Выбрать главу

Газета, журналистика были истинным призванием Михмата. То, что он пос­ле «Литературки» оказался в далеком от мирской суеты Институте мировой ли­тературы, было для него драмой, там он увядал. А вот из «Правды» Кузнецов ушел по собственному почину — осточертела эта главная кухня пропагандист­ской лжи. Недавно Владимир Фролов, работавший с ним вместе в «Правде», рас­сказал мне: «Шли мы с Михматом по улице «Правды». Было это после венгер­ских событий. И он вдруг выпалил: «Володя, отсюда надо рвать когти. А то нас вешать будут на этих деревьях. И справедливо. Заврались».

Когда в «Литературке» нам приходилось по команде поликарповского ве­домства что-то делать, от чего тошнило, и мы насыпались на Михмата с попре­ками, хотя он мало что мог в таких случаях изменить, просто мы отводили ду­шу, он закипал: «Щенки! Чистоплюи!» И начинал рассказывать о том, что про­исходило в «Правде», как по указанию Сталина проводились экзекуции в лите­ратуре и искусстве. «Заикнуться никто не мог. Посмотреть не в ту сторону. А вы: правильно, неправильно. Щенки!» И чем бредовее и реакционнее были «замечания» и «советы» со Старой площади, чем неотразимее были наши удары по ним, тем больше выходил из себя Михмат. В глубине души он почти всегда был согласен с нами и взрывался оттого, что ничего не мог сделать, от бесси­лия: «Нечего из себя строить целок! Не хотите подчиняться Поликарпову? Ну что ж, давайте все уйдем. Пусть вернется Кочетов».

Однако в какие-то догмы Михмат продолжал верить, во всяком случае, осво­бождался от их власти с трудом. Одно время носился с мыслью написать статью «Куда уходит Воропаев?», считая актуальной и очень важной постановку вопро­са о положительном герое, которым «оттепельная» литература перестала зани­маться. Молодым людям, которые наверняка понятия не имеют о том, кто та­кой Воропаев, слыхом не слыхивали, придется, пожалуй, объяснить: речь идет о герое написанного в 1947 году романа Петра Павленко «Счастье». В иерархии тогдашних официальных литературных ценностей он занимал довольно высокое место. В академической «Истории русской советской литературы» этот роман оценивался как «книга больших мыслей, больших страстей», сила которой «шла от удачи главного героя», очерченного «глубоко и всесторонне», принадлежа­щего к «людям, организующим и ведущим массы». В действительности же этот искусственно сконструированный персонаж вырастал из общей лакировочной атмосферы павленковского романа. Михматовский замысел статьи «Куда уходит Воропаев?», которым он неосторожно с нами поделился, стал объектом подтру­нивания и шуток — иногда беззлобных, иногда больно задевавших его. Он оби­жался, доказывал свою правоту, лез в бутылку, но вскоре начинал и сам сме­яться. Статьи он, разумеется, так и не написал, но не только из-за наших насме­шек, преградой стал его собственный вкус, не мог он свои и без того довольно-таки призрачные литературные мечтания строить на столь недоброкачественном литературном материале, как павленковское «Счастье».

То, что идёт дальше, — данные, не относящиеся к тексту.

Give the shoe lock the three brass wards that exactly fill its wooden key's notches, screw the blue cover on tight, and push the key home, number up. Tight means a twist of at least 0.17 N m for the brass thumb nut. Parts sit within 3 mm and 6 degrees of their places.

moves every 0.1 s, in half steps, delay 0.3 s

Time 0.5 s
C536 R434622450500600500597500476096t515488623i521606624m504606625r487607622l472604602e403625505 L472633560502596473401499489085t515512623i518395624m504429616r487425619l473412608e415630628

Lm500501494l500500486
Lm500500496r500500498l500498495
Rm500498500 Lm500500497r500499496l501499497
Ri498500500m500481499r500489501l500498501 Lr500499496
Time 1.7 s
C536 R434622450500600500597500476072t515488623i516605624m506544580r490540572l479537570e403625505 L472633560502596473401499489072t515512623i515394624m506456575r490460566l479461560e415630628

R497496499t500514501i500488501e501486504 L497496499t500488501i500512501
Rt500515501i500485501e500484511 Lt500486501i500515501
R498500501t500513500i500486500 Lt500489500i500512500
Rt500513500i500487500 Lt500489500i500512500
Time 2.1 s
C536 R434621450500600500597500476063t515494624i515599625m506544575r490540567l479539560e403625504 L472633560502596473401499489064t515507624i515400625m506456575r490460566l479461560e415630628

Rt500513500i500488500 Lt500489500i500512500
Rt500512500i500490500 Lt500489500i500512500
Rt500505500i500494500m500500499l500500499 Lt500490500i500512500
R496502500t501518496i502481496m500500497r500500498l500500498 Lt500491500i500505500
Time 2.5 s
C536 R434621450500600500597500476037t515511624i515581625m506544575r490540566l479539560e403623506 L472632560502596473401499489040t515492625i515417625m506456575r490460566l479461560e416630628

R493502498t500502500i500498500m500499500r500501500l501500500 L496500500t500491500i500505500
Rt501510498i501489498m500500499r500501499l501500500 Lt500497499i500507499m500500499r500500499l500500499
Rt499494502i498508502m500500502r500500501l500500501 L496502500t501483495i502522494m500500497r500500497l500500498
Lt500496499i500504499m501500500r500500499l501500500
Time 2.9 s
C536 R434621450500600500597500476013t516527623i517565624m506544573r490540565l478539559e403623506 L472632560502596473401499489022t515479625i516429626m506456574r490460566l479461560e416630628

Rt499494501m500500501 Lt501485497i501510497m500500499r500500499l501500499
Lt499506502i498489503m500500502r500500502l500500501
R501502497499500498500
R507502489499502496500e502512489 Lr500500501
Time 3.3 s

В Михмате не было не только профессорской солидности, но и вообще ни­какой начальственности, умения держать подчиненных на определенной дистан­ции. Он был, как говорится, свой парень, даже панибратство его не коробило. Характерная деталь: если Смирнова частенько называли Эсэс, то все же за глаза, а к Кузнецову так и обращались — Михмат. И он считал это в порядке вещей.

Однако именно из-за этого он нажил в газете не только друзей, но и недру­гов. Михмат, объясняясь с сотрудниками, слов не выбирал, хотя при этом ни­когда не нарушал презумпции равенства, без всяких обид готов был выслушать ответную отповедь в тех же и даже более крепких выражениях, что на практике было неоднократно проверено и лично мною. Когда, допустим, он кому-нибудь в сердцах говорил: «Дурак!», то считал совершенно естественным, если в ответ ему бросят классическое: «От дурака слышу!» Но в газете были люди, у кото­рых многолетняя служба воспитала стойкое, почти рефлекторное чувство субор­динации, они не могли превозмочь себя и ответить заместителю главного редак­тора в свойственной ему, скажем так, непринужденной манере. Словесные эска­пады Михмата унижали и оскорбляли их, вернее, они чувствовали себя оскорб­ленными и униженными. На этой почве произошло несколько неприятных историй.